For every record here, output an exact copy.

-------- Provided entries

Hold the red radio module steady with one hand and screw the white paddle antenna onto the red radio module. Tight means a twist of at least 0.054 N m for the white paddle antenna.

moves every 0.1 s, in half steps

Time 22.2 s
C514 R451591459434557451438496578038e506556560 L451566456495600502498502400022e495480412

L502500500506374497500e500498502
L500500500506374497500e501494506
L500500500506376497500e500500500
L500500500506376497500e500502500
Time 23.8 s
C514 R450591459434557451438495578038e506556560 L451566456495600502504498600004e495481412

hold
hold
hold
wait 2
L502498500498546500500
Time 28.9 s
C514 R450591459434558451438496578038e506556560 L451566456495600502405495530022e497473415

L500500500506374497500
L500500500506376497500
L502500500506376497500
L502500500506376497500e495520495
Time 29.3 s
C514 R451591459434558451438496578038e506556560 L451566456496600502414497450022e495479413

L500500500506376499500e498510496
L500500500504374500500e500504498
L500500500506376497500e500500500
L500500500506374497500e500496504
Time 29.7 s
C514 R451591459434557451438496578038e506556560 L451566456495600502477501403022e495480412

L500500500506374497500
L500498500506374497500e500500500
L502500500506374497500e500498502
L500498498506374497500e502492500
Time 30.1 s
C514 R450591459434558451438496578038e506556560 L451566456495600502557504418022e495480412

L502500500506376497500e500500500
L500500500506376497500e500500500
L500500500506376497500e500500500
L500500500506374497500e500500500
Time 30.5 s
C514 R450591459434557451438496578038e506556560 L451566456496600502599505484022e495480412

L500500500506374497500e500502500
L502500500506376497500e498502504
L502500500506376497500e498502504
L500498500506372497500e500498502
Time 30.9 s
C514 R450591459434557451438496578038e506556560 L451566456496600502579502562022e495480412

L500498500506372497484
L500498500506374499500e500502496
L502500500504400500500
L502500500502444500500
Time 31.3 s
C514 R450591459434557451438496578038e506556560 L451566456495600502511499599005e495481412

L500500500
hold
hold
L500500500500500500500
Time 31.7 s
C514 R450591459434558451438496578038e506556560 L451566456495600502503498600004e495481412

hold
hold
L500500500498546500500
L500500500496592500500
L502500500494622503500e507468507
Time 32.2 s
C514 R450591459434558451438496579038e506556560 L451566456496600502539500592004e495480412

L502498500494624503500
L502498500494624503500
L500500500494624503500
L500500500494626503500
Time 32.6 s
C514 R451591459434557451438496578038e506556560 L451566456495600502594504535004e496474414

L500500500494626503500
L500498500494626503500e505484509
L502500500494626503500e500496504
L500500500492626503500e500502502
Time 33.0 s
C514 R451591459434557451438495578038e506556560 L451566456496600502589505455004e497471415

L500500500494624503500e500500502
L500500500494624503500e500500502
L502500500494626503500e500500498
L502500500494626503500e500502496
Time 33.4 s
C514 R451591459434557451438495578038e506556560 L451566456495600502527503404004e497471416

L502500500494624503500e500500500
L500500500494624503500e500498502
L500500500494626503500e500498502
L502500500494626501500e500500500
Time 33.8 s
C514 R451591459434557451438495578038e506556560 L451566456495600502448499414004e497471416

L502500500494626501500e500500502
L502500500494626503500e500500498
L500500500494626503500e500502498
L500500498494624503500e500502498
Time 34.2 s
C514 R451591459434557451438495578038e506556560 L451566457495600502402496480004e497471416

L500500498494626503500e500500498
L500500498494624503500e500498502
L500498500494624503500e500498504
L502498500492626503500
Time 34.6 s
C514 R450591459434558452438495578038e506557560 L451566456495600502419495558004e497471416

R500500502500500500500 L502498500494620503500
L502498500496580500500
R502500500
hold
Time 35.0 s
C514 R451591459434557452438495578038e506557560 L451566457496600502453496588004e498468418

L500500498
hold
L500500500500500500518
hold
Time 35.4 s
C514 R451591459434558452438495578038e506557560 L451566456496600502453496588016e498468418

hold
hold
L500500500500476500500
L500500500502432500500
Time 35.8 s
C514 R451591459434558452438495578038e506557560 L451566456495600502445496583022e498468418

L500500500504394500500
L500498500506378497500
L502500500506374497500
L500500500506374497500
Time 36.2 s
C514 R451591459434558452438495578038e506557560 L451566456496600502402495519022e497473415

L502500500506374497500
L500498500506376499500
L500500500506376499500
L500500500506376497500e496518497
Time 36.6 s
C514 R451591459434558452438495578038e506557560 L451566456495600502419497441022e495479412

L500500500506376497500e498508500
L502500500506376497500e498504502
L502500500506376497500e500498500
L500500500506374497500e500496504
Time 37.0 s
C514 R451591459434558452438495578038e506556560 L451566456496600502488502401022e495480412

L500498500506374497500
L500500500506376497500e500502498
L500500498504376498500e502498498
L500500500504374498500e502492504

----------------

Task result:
Hold the red radio module steady with one hand and screw the white paddle antenna onto the red radio module. Tight means a twist of at least 0.054 N m for the white paddle antenna.

moves every 0.1 s, in half steps

Time 22.2 s
C514 R451591459434557451438496578038e506556560 L451566456495600502498502400022e495480412

L502500500506374497500e500498502
L500500500506374497500e501494506
L500500500506376497500e500500500
L500500500506376497500e500502500
Time 23.8 s
C514 R450591459434557451438495578038e506556560 L451566456495600502504498600004e495481412

hold
hold
hold
wait 2
L502498500498546500500
Time 28.9 s
C514 R450591459434558451438496578038e506556560 L451566456495600502405495530022e497473415

L500500500506374497500
L500500500506376497500
L502500500506376497500
L502500500506376497500e495520495
Time 29.3 s
C514 R451591459434558451438496578038e506556560 L451566456496600502414497450022e495479413

L500500500506376499500e498510496
L500500500504374500500e500504498
L500500500506376497500e500500500
L500500500506374497500e500496504
Time 29.7 s
C514 R451591459434557451438496578038e506556560 L451566456495600502477501403022e495480412

L500500500506374497500
L500498500506374497500e500500500
L502500500506374497500e500498502
L500498498506374497500e502492500
Time 30.1 s
C514 R450591459434558451438496578038e506556560 L451566456495600502557504418022e495480412

L502500500506376497500e500500500
L500500500506376497500e500500500
L500500500506376497500e500500500
L500500500506374497500e500500500
Time 30.5 s
C514 R450591459434557451438496578038e506556560 L451566456496600502599505484022e495480412

L500500500506374497500e500502500
L502500500506376497500e498502504
L502500500506376497500e498502504
L500498500506372497500e500498502
Time 30.9 s
C514 R450591459434557451438496578038e506556560 L451566456496600502579502562022e495480412

L500498500506372497484
L500498500506374499500e500502496
L502500500504400500500
L502500500502444500500
Time 31.3 s
C514 R450591459434557451438496578038e506556560 L451566456495600502511499599005e495481412

L500500500
hold
hold
L500500500500500500500
Time 31.7 s
C514 R450591459434558451438496578038e506556560 L451566456495600502503498600004e495481412

hold
hold
L500500500498546500500
L500500500496592500500
L502500500494622503500e507468507
Time 32.2 s
C514 R450591459434558451438496579038e506556560 L451566456496600502539500592004e495480412

L502498500494624503500
L502498500494624503500
L500500500494624503500
L500500500494626503500
Time 32.6 s
C514 R451591459434557451438496578038e506556560 L451566456495600502594504535004e496474414

L500500500494626503500
L500498500494626503500e505484509
L502500500494626503500e500496504
L500500500492626503500e500502502
Time 33.0 s
C514 R451591459434557451438495578038e506556560 L451566456496600502589505455004e497471415

L500500500494624503500e500500502
L500500500494624503500e500500502
L502500500494626503500e500500498
L502500500494626503500e500502496
Time 33.4 s
C514 R451591459434557451438495578038e506556560 L451566456495600502527503404004e497471416

L502500500494624503500e500500500
L500500500494624503500e500498502
L500500500494626503500e500498502
L502500500494626501500e500500500
Time 33.8 s
C514 R451591459434557451438495578038e506556560 L451566456495600502448499414004e497471416

L502500500494626501500e500500502
L502500500494626503500e500500498
L500500500494626503500e500502498
L500500498494624503500e500502498
Time 34.2 s
C514 R451591459434557451438495578038e506556560 L451566457495600502402496480004e497471416

L500500498494626503500e500500498
L500500498494624503500e500498502
L500498500494624503500e500498504
L502498500492626503500
Time 34.6 s
C514 R450591459434558452438495578038e506557560 L451566456495600502419495558004e497471416

R500500502500500500500 L502498500494620503500
L502498500496580500500
R502500500
hold
Time 35.0 s
C514 R451591459434557452438495578038e506557560 L451566457496600502453496588004e498468418

L500500498
hold
L500500500500500500518
hold
Time 35.4 s
C514 R451591459434558452438495578038e506557560 L451566456496600502453496588016e498468418

hold
hold
L500500500500476500500
L500500500502432500500
Time 35.8 s
C514 R451591459434558452438495578038e506557560 L451566456495600502445496583022e498468418

L500500500504394500500
L500498500506378497500
L502500500506374497500
L500500500506374497500
Time 36.2 s
C514 R451591459434558452438495578038e506557560 L451566456496600502402495519022e497473415

L502500500506374497500
L500498500506376499500
L500500500506376499500
L500500500506376497500e496518497
Time 36.6 s
C514 R451591459434558452438495578038e506557560 L451566456495600502419497441022e495479412

L500500500506376497500e498508500
L502500500506376497500e498504502
L502500500506376497500e500498500
L500500500506374497500e500496504
Time 37.0 s
C514 R451591459434558452438495578038e506556560 L451566456496600502488502401022e495480412

L500498500506374497500
L500500500506376497500e500502498
L500500498504376498500e502498498
L500500500504374498500e502492504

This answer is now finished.